Il n’est pas du quartier, se dit Köves en pressant le pas.

L’inconnu releva la tête, regarda un moment le rabbin puis retourna à son écran. Passé un pâté de maisons, Köves jeta un coup d’œil derrière lui. L’homme n’était plus sur son banc. Il avait traversé la rue et marchait sur le trottoir d’en face.

Il me suit !

Le vieux rabbin accéléra le pas, le souffle court. Avait-il bien fait de quitter sa maison ?

Valdespino lui avait demandé de rester chez lui ! À qui pouvait-il faire confiance ?

Köves comptait attendre l’arrivée des hommes de l’archevêque pour qu’ils l’emmènent à Madrid, mais cet appel avait tout changé. Les graines du doute avaient été semées.

La femme au téléphone l’avait mis en garde : les hommes qu’envoie l’archevêque ne viennent pas vous chercher, mais vous éliminer — comme ils ont éliminé Syed al-Fadl ! Puis elle lui avait présenté des preuves irréfutables, si bien que Köves avait paniqué.

Et maintenant, il se hâtait sur le trottoir. Arriverait-il sans encombre jusqu’à la synagogue ? L’homme à la casquette le suivait toujours, à une quinzaine de mètres.

Un grincement strident retentit dans la nuit. Le rabbin sursauta, mais ce n’était que le bus qui s’arrêtait un peu plus loin dans un couinement de freins. Un signe de Dieu ! Il se précipita. Le bus était bondé d’étudiants bruyants. Deux d’entre eux se levèrent pour lui offrir leur siège à l’avant.

— Köszönöm, répondit le rabbin. Merci.

Hélas, le type à la casquette parvint à monter à bord avant que l’autobus ne quitte l’arrêt.

Köves se raidit, mais l’homme passa sans lui accorder un regard et alla s’installer à l’arrière. Dans le reflet du pare-brise, il vit l’inconnu s’intéresser de nouveau à son téléphone. Il paraissait jouer à un jeu.

Ne sois pas paranoïaque !

Quand le bus approcha de l’arrêt dans la rue Dohány, Köves contempla les tours de la synagogue quelques centaines de mètres plus loin. Il hésitait.

S’il descendait et que l’homme le suivait ?

Köves resta sur son siège, jugeant qu’il était plus en sécurité au milieu de cette foule. Je vais rester là un moment, le temps de reprendre mon souffle, songea-t-il. Pourquoi n’était-il pas allé aux toilettes avant de quitter sa maison ?

Mais au moment où le bus quittait la rue Dohány, le rabbin comprit que son plan avait une énorme faille.

On était samedi soir !

Tous les jeunes allaient descendre au prochain arrêt, en plein cœur du quartier juif.

Après la Seconde Guerre mondiale, ces rues avaient été laissées à l’abandon, mais les bâtiments délabrés étaient devenus le haut lieu des bars branchés, les fameux romkocsmas.

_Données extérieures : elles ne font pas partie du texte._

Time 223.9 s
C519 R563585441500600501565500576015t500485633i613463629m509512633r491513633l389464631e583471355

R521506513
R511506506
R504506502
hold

Tous les week-ends, des flots de jeunes et de touristes venaient faire la fête dans des entrepôts et des immeubles en ruine, où fleurissaient sonos dernier cri, éclairages multicolores et décorations vintage.

Comme prévu, tous les étudiants descendirent à l’arrêt suivant. L’homme resta assis au fond, captivé par son jeu. Köves se leva d’un bond, et rejoignit les jeunes dehors.

Le bus avait déjà redémarré quand il s’immobilisa brusquement. Les portes s’ouvrirent dans un chuintement pour libérer un dernier passager : l’homme à la casquette ! Köves sentit son pouls s’emballer une fois de plus. Mais l’homme tourna le dos à la foule et s’éloigna dans le sens opposé, en passant un coup de téléphone.